As needs become more complex, that insight becomes more important. Frailty, dementia, cognitive change, and multiple health conditions can make it harder for a person to explain what feels wrong, what brings reassurance, or what helps them feel oriented and calm. In those moments, family caregivers often hold essential knowledge that helps care teams understand the whole person as part of a diagnosis. That is central to Perley Health's approach that's shaped around the realities of aging and increasing frailty, and which recognizes that complex needs are not only clinical, but also relational and shaped by history, habits, trust, and personal meaning.

This is also why difficult conversations matter. Caregivers are often trying to make sense of changing circumstances while also helping a loved one navigate uncertainty, risk, and decision-making. Discussions about aging, likely health outcomes, personal values, and future care can be hard for everyone involved, but they are too important to avoid. Perley Health has developed SeeMe®: Understanding frailty together as a tool to support these conversations among residents, families, and care teams. Built around collaboration, it creates space for clearer discussion about what matters most and how care should respond as needs evolve. That work now extends beyond our campus as we share SeeMe® with long-term care providers across Ontario.

Innovation through Research

Perley Health's broader research and engagement work points in the same direction. The Centre of Excellence has examined the impact of treating caregivers as “nonessential” during COVID-19 restrictions in long-term care. Other work has explored the experience of dementia dyads and the importance of connection, companionship, and belonging. The Centre of Excellence has also focused on the experiences of caregivers by bringing together residents, caregivers, researchers, and staff  to develop a framework for meaningful engagement in long-term care research. Different projects, same lesson: good care depends not only on professional expertise, but on recognizing caregivers as essential partners.

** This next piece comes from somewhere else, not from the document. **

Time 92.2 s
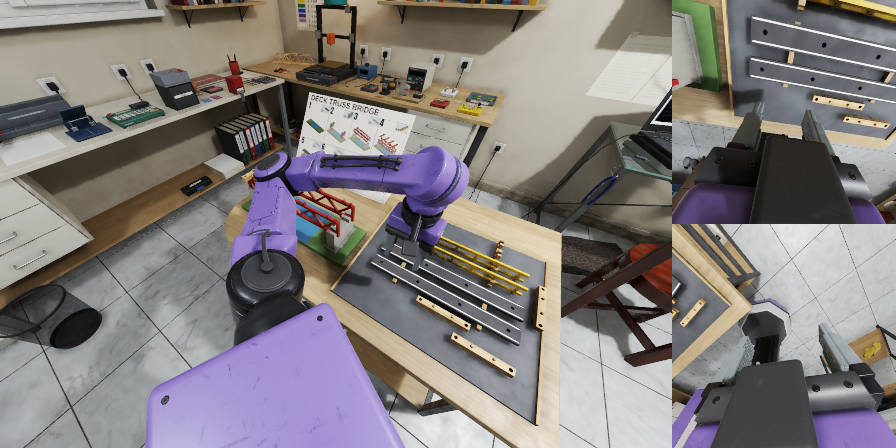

That lesson matters because not every support that strengthens quality of life is funded through the healthcare system. Government funding is vital, but it doesn't cover everything needed to foster dignity, belonging, stronger engagement, innovation, and better partnership with families.

This is where the Perley Health Foundation plays an important role. Through donor support, our Foundation helps fill gaps where public funding doesn't reach, including research through the Centre of Excellence along with other initiatives that strengthen connection, dignity, belonging, and caregiver partnership. In other words, support for caregivers is not only a matter of appreciation. It's also a matter of investment.

National Caregivers Day is a chance to do more than say thank you. It's our opportunity to recognize what caregivers make possible every day for Veterans and Seniors, whether at home, in long-term care, or somewhere in between. Perley Health is working to further deepen integration with families, volunteers, and other care partners by strengthening the education, tools, and processes they need, because better Seniors' care depends on better support for the people who help sustain dignity, connection, confidence, and quality of life.

By Katrin Spencer, Vice-President Strategy and Business Development, Perley Health

 

 

 

 

If we want to improve quality of life for Veterans and Seniors, we all must stop treating these caregivers as adjacent to care and start recognizing them as a crucial part  of our Community of Care.